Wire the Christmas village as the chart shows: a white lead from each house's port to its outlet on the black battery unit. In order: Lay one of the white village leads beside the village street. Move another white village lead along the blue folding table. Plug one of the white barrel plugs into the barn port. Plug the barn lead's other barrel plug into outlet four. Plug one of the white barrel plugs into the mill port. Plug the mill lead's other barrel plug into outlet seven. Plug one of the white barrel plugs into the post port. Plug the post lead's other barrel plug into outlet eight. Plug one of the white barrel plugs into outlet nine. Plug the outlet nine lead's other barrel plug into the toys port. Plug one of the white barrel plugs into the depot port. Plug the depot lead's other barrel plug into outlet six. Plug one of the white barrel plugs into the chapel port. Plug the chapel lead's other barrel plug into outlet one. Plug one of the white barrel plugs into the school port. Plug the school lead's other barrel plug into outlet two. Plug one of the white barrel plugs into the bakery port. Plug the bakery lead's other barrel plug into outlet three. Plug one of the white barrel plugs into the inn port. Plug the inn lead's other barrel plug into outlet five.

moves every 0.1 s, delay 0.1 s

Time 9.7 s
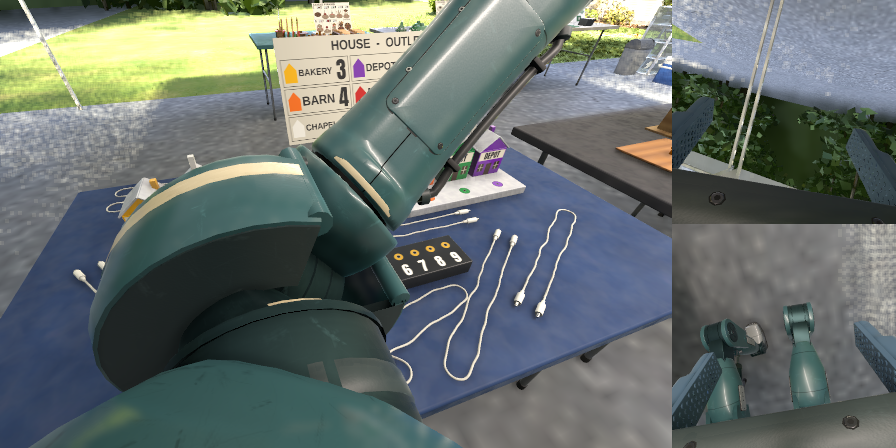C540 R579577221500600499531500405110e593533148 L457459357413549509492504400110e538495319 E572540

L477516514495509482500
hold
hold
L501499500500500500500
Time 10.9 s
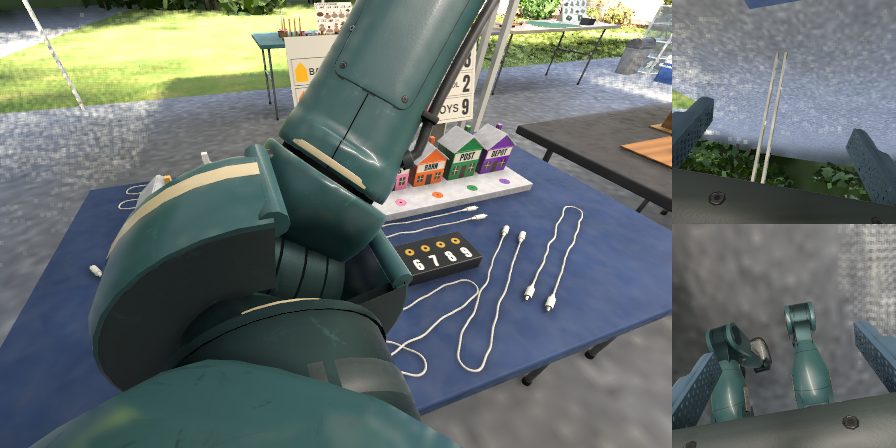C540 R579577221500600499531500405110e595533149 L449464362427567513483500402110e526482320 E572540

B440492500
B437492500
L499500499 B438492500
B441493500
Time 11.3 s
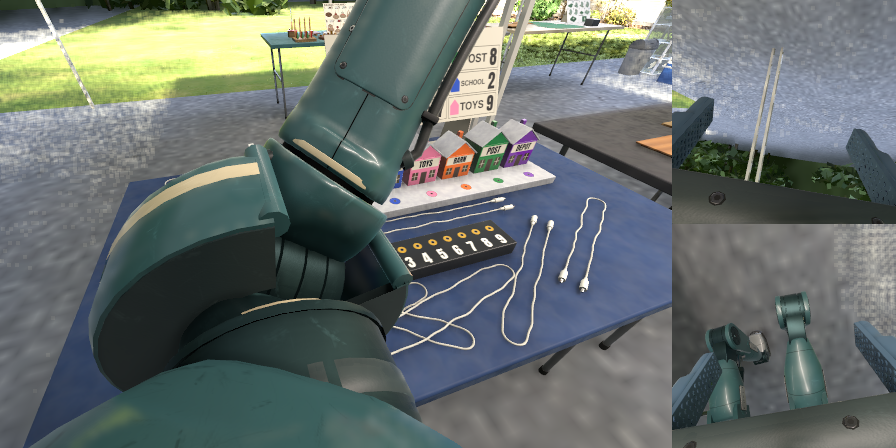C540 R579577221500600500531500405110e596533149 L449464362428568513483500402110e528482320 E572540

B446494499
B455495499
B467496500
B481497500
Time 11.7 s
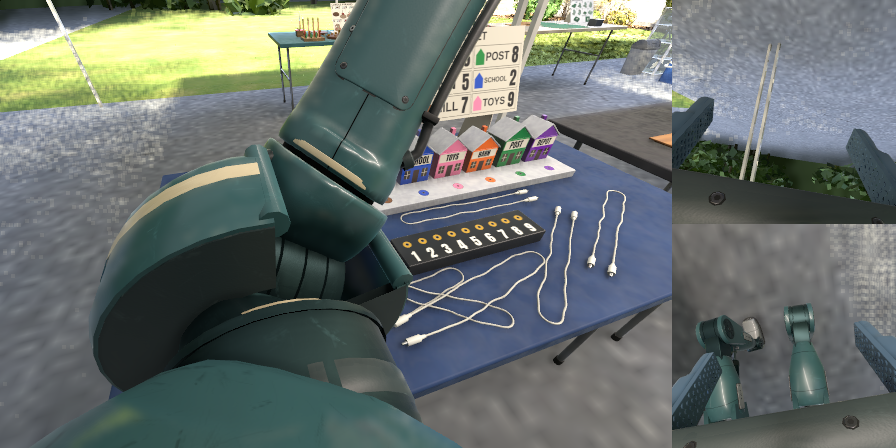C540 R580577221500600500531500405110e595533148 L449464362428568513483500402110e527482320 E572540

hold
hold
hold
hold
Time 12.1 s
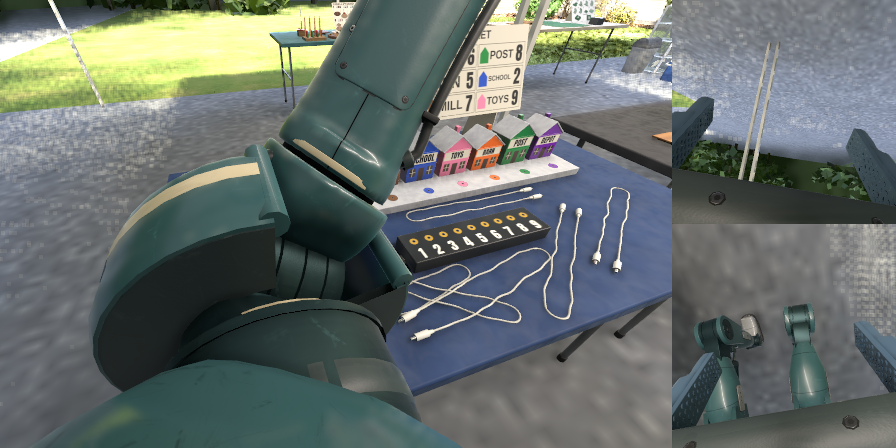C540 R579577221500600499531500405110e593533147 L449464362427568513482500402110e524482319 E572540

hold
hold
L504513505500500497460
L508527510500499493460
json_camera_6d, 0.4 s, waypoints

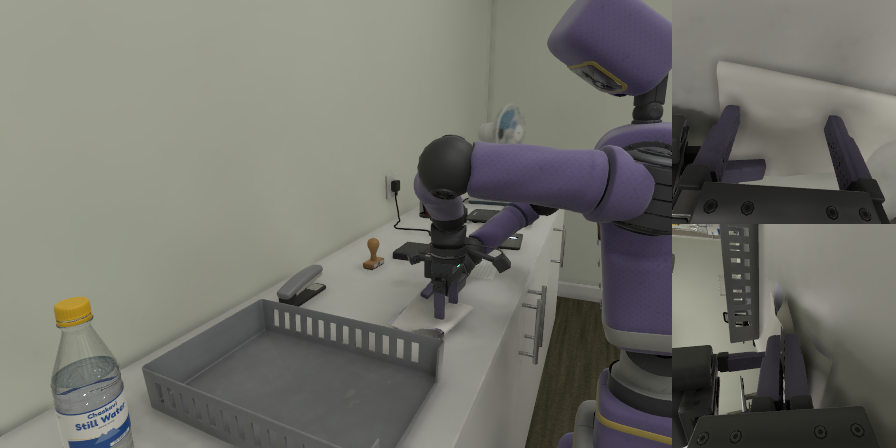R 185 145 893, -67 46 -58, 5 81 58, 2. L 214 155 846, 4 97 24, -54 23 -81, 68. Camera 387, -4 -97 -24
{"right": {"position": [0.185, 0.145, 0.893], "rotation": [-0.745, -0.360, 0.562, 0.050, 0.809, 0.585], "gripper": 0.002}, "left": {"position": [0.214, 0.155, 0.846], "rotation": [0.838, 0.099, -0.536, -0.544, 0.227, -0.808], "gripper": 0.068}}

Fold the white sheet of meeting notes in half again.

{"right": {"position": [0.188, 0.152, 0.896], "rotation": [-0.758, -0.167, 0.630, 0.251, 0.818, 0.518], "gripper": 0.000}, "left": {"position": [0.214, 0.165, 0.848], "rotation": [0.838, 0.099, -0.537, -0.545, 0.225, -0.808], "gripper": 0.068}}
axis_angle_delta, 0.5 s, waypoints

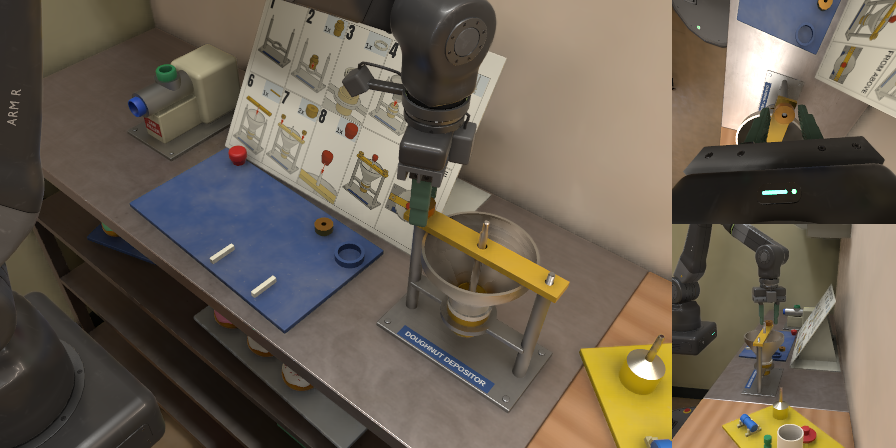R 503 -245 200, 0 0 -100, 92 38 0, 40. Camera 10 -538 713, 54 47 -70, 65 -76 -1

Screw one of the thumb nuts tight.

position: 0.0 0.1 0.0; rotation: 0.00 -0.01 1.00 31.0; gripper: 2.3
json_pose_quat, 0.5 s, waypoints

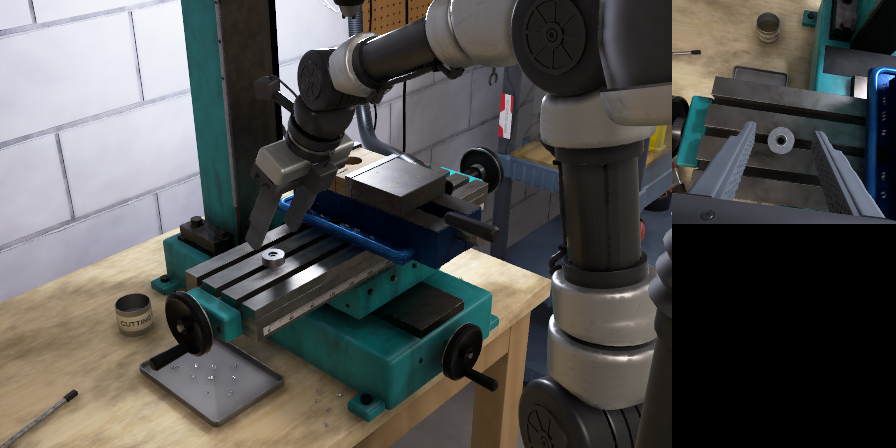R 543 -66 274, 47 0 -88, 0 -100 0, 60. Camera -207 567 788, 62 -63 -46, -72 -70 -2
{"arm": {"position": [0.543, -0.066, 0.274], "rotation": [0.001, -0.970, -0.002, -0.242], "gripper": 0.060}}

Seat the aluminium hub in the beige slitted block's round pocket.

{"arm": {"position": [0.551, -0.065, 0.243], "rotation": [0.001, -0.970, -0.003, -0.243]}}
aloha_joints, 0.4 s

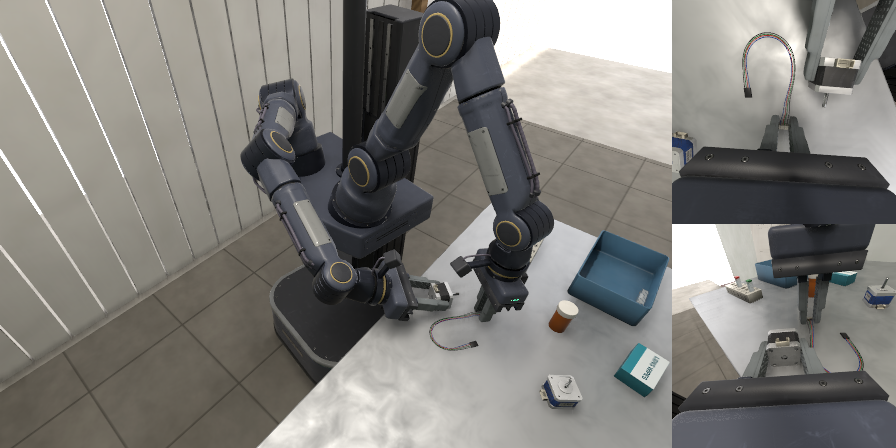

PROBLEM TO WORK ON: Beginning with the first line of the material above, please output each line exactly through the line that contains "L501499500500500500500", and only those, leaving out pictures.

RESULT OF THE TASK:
Wire the Christmas village as the chart shows: a white lead from each house's port to its outlet on the black battery unit. In order: Lay one of the white village leads beside the village street. Move another white village lead along the blue folding table. Plug one of the white barrel plugs into the barn port. Plug the barn lead's other barrel plug into outlet four. Plug one of the white barrel plugs into the mill port. Plug the mill lead's other barrel plug into outlet seven. Plug one of the white barrel plugs into the post port. Plug the post lead's other barrel plug into outlet eight. Plug one of the white barrel plugs into outlet nine. Plug the outlet nine lead's other barrel plug into the toys port. Plug one of the white barrel plugs into the depot port. Plug the depot lead's other barrel plug into outlet six. Plug one of the white barrel plugs into the chapel port. Plug the chapel lead's other barrel plug into outlet one. Plug one of the white barrel plugs into the school port. Plug the school lead's other barrel plug into outlet two. Plug one of the white barrel plugs into the bakery port. Plug the bakery lead's other barrel plug into outlet three. Plug one of the white barrel plugs into the inn port. Plug the inn lead's other barrel plug into outlet five.

moves every 0.1 s, delay 0.1 s

Time 9.7 s
C540 R579577221500600499531500405110e593533148 L457459357413549509492504400110e538495319 E572540

L477516514495509482500
hold
hold
L501499500500500500500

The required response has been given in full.